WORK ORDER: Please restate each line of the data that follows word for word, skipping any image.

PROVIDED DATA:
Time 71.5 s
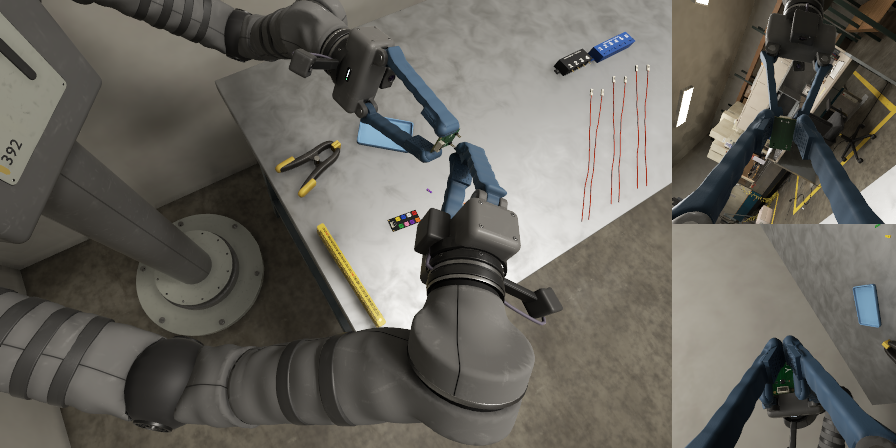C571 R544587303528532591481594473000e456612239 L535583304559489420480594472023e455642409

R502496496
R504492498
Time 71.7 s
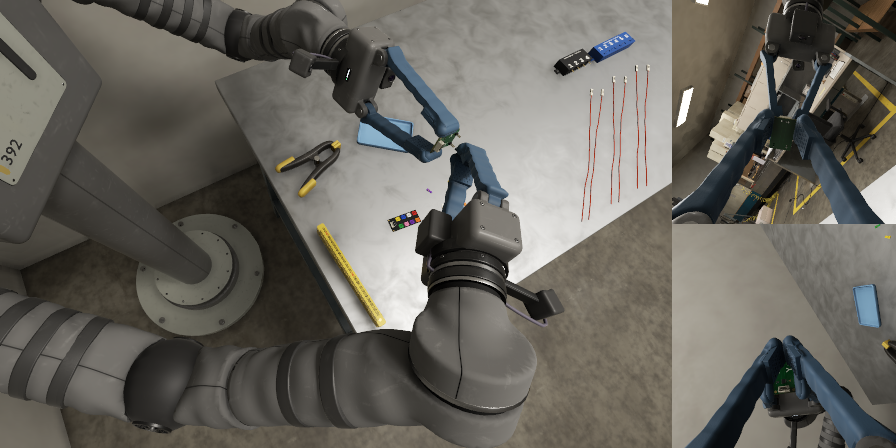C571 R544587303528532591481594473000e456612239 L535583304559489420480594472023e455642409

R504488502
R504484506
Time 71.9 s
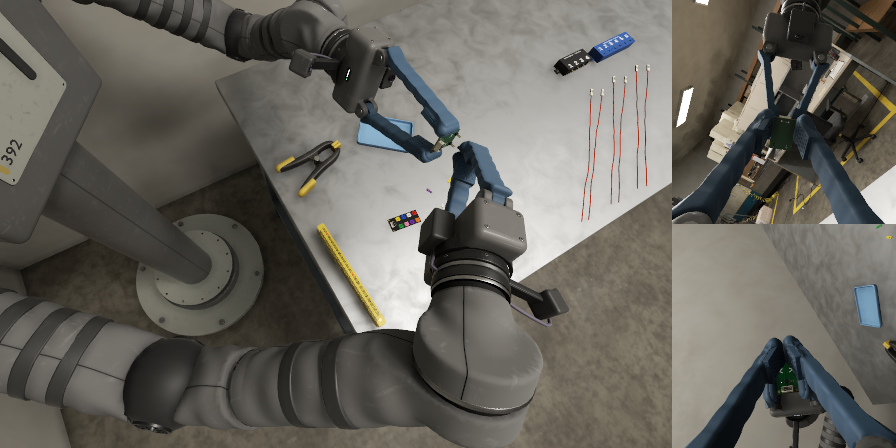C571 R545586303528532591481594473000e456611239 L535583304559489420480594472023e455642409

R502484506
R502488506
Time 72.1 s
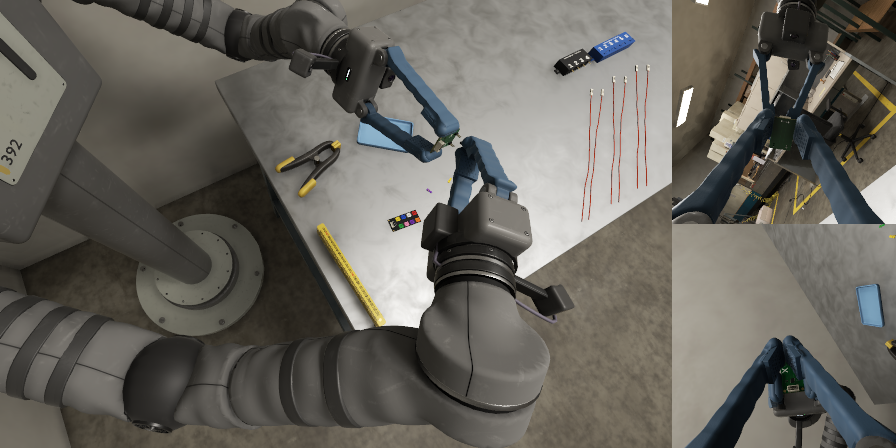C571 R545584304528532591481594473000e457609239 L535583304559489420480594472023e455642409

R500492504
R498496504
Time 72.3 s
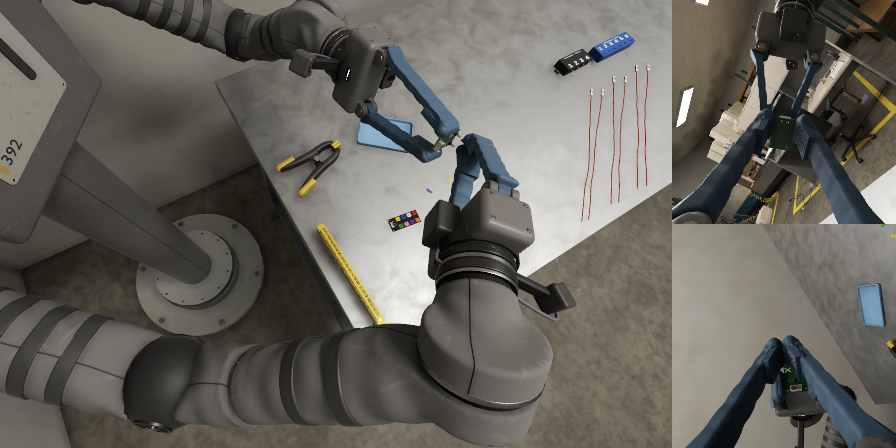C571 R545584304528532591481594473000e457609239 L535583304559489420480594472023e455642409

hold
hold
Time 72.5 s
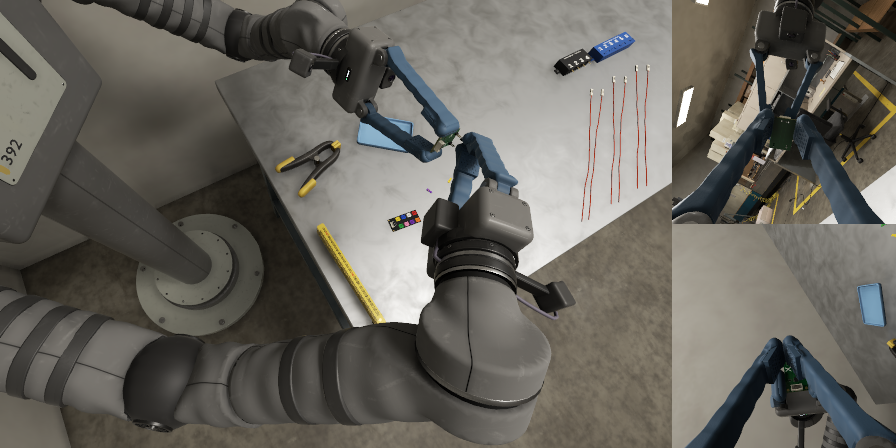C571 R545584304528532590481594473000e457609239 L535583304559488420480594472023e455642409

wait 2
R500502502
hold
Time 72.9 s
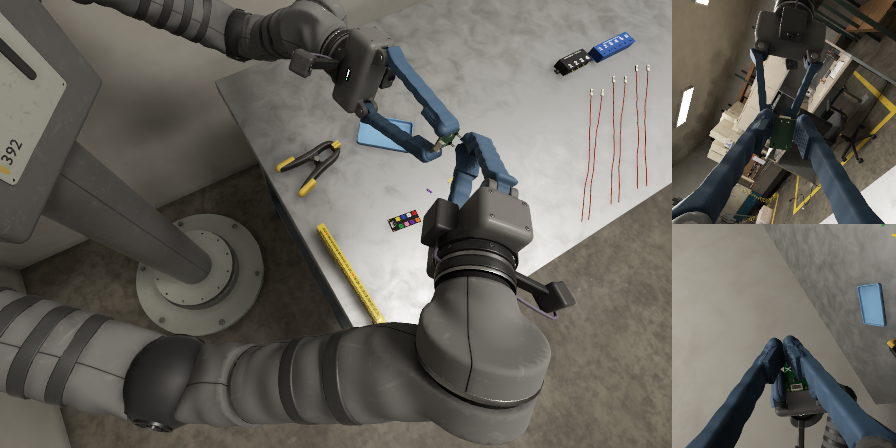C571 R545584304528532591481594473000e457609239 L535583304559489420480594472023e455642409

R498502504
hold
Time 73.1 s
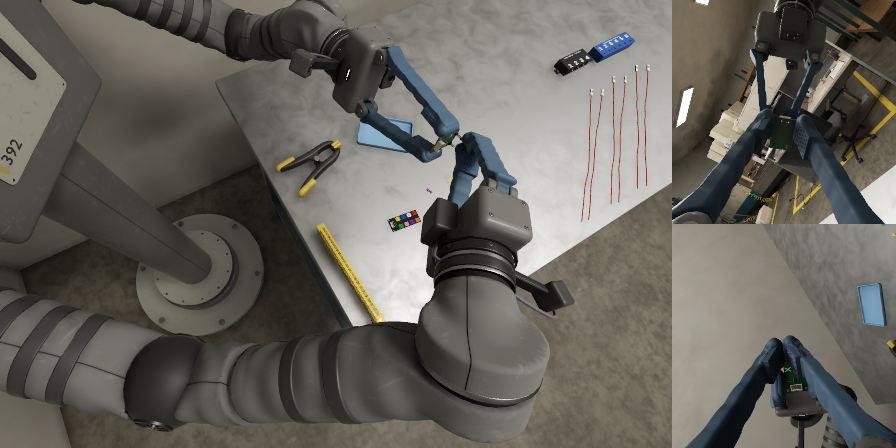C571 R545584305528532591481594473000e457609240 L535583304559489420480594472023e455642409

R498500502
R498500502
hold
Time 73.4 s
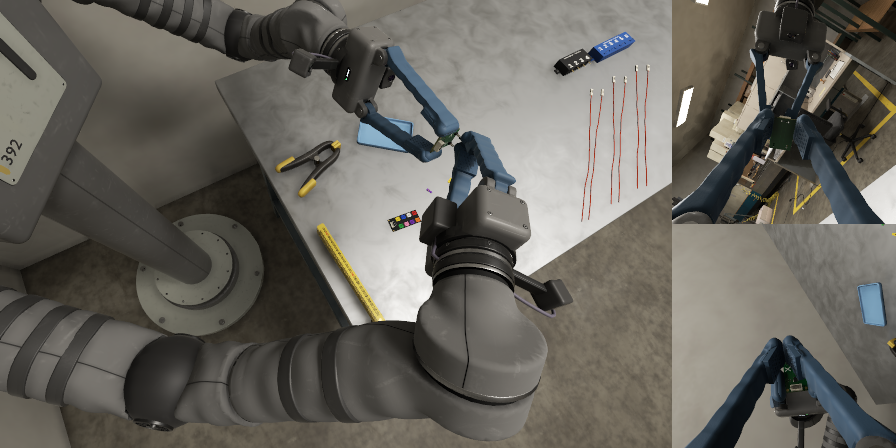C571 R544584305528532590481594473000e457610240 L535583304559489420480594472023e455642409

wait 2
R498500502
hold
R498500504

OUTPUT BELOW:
Time 71.5 s
C571 R544587303528532591481594473000e456612239 L535583304559489420480594472023e455642409

R502496496
R504492498
Time 71.7 s
C571 R544587303528532591481594473000e456612239 L535583304559489420480594472023e455642409

R504488502
R504484506
Time 71.9 s
C571 R545586303528532591481594473000e456611239 L535583304559489420480594472023e455642409

R502484506
R502488506
Time 72.1 s
C571 R545584304528532591481594473000e457609239 L535583304559489420480594472023e455642409

R500492504
R498496504
Time 72.3 s
C571 R545584304528532591481594473000e457609239 L535583304559489420480594472023e455642409

hold
hold
Time 72.5 s
C571 R545584304528532590481594473000e457609239 L535583304559488420480594472023e455642409

wait 2
R500502502
hold
Time 72.9 s
C571 R545584304528532591481594473000e457609239 L535583304559489420480594472023e455642409

R498502504
hold
Time 73.1 s
C571 R545584305528532591481594473000e457609240 L535583304559489420480594472023e455642409

R498500502
R498500502
hold
Time 73.4 s
C571 R544584305528532590481594473000e457610240 L535583304559489420480594472023e455642409

wait 2
R498500502
hold
R498500504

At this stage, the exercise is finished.